Principles of Evidence, § 274; 1 Greenl.Ev § 79; Starkie Ev. 589. The books of account kept by the Alabama and Tennessee Rivers Railroad Company, or someone connected with that corporation while it was serving the Confederate government, might throw light upon the question of payment. The presumption is that the plaintiff has possession of those books, and that, in connection with the evidence of those who kept them, they would disclose whether the original contractor had or had not been paid by the Confederate government out of the moneys of the United States which it appropriated. It did not produce them. And there is no finding inconsistent with the presumption that it was entirely within its power to show, if such were the fact, that its claim had not been paid by the Confederate government. So that the reasonable inference from the facts found -- assuming that the burden of proof was upon the United States -- is that the plaintiff's claim was not of the class for the payment of which Congress legislated in 1877.
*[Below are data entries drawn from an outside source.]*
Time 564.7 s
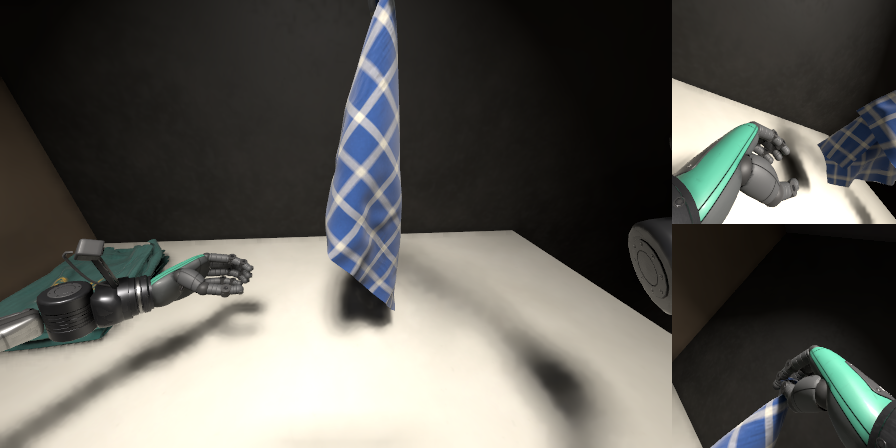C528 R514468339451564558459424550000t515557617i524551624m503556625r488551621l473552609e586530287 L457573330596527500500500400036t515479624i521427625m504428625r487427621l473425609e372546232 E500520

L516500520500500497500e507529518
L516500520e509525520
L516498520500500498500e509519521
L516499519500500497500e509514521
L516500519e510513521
It appears from the finding of facts that shortly after the passage of the act of 1877, the Secretary of the Treasury issued an order that no payments be made out of the appropriation of $375,000 until all claims covered by the terms of the act should be received and adjusted, and that if the appropriation proved to be insufficient to pay all so adjusted, they should be paid pro rata. In consequence of that order, no claims were adjusted within two years after the date of that act, and the appropriation was covered into the Treasury under the requirement of the fifth section of the Legislative, Executive, and Judicial Appropriation Act of June 20, 1874, 18 Stat. 85, c. 328. Whether, under these circumstances, a claimant under the act of 1877 could maintain a suit in the Court of Claims against the United States without further legislation by Congress or without a new appropriation is a question which, in view of the disposition of the case upon other grounds, we have not deemed it necessary to consider.